Aarav Sen never imagined his life would end quietly. People always expect death to be loud—accidents, hospitals, flashing lights—but for him, it arrived as softly as everything else in his life had: silently, unnoticed, and almost politely.

He lived in a cramped rented room in a rundown building. The walls were stained, the ceiling fan clicked every few seconds, and the window had been jammed shut for months. He sat on his thin mattress that night, staring at a bowl of instant noodles that tasted like disappointment. His phone buzzed in his hand with yet another job rejection. The same phrases stared back at him: "We regret to inform you…" and "We cannot consider your application at this time."

His bank balance had dropped to ₹62. His landlord had called three times earlier. His boss at the part-time shop had cut his hours again. Life wasn't cruel—it was tired of him.

Aarav leaned back against the cold wall, exhaling softly. There was no anger left in him, no frustration. Just a kind of numbness that made everything feel blurry. Depression isn't dramatic; it's quiet and suffocating. He felt like he had been drowning slowly for years, and tonight, he simply stopped kicking.

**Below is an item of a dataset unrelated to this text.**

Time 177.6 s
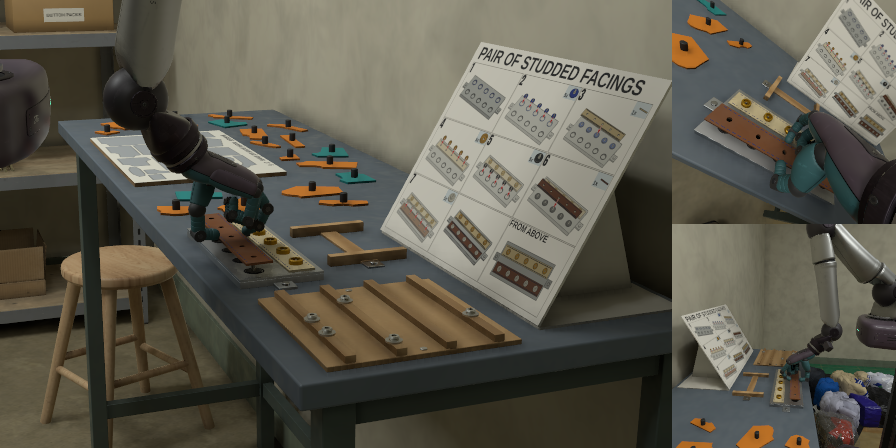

A strange heaviness spread through his chest. At first, he thought it was just hunger or stress, but the pain sharpened until even breathing felt difficult. His fingertips went cold. His vision dimmed. His pulse stuttered like a dying engine.

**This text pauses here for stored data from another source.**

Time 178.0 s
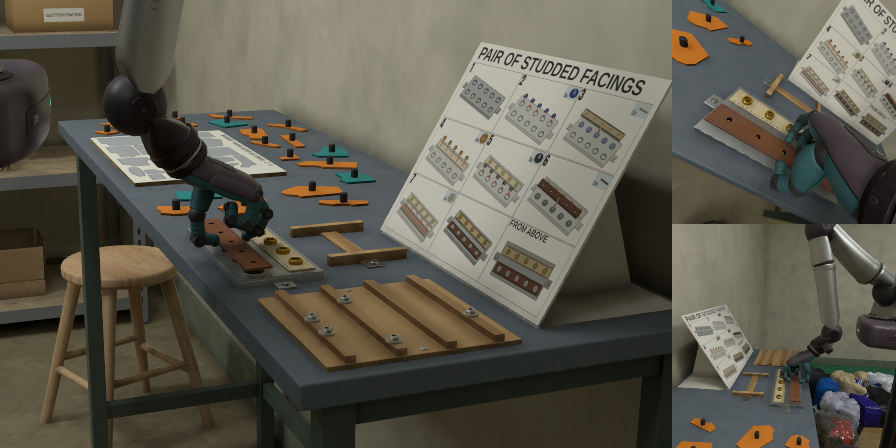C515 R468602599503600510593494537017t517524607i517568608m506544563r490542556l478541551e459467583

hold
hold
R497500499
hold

No one was there to help. No one would notice if he was gone. And in his final moments, he didn't scream or fight. He simply whispered in his mind, almost like a prayer to no one in particular: "If there's a world where I can rise… a world where I'm not useless… let me go there."

His heart stopped. His eyes closed. And the world he had once belonged to forgot him.

But death wasn't the end.

Something pulled him, as if an invisible hand had reached into the darkness and lifted him out of the broken shell of his human body. He floated weightlessly in an endless void. There was no light, no sound—just a vast, cosmic silence that felt older than time itself.

Then a crack of violet light split through the darkness, opening like a rip in existence. Without choice or resistance, he was dragged through it.

Aarav awakened on a cold metallic surface. But he no longer had arms or legs. He didn't breathe. He didn't blink. He didn't even recognize the shape of his body.

He was small—tiny, even. A creature made of shadow and star-dust, wriggling across a fractured battlefield suspended in the void. There were massive bodies floating around him—gigantic corpses of beings that were definitely not human. Shattered halos, broken divine armor, wings torn to particles. A graveyard of gods.

Somewhere inside his new consciousness, a word surfaced. Void Larva. It wasn't spoken. It wasn't heard. It was simply known. He had been reborn as something the universe tried to erase long ago.

A sharp hunger surged through him—a strange, instinctive craving that had nothing to do with food. It wanted light, energy, emotion, time, concepts themselves. He felt something faint nearby: the last flicker of divine light from a fallen god. His body twitched toward it, driven by pure instinct. When he touched it, the energy burst into him like a star collapsing.

Concept consumed: Light.

Knowledge bloomed within him, choices forming out of nothing. Evolution paths. Things he didn't understand but felt in his core. His mere existence had shifted the cosmic balance.

The universe stirred.

Far away, two ancient presences woke from their slumber.

"A Voidborn…?"

"That's impossible. They were exterminated."

Aarav froze. He could feel their attention sweeping across the battlefield, searching for him. Panic rose inside him, yet the hunger burned even stronger.

He sensed another dying concept in the void: Fear—the last echo of a deity's final moment.

If he consumed it, he would grow—but the hunters would sense it too.

He hesitated only for a moment.

Hunger won.

He devoured the fear, and power rippled outward.

Concept consumed: Fear.

And instantly, the cosmic beings noticed.

"There! Something has devoured concepts!"

Aarav's tiny body pulsed violently. His evolution had begun. The universe had already marked him as a threat.

He didn't know what he would become.

He didn't know why he existed.

But he knew one thing:

The last Voidborn had awakened.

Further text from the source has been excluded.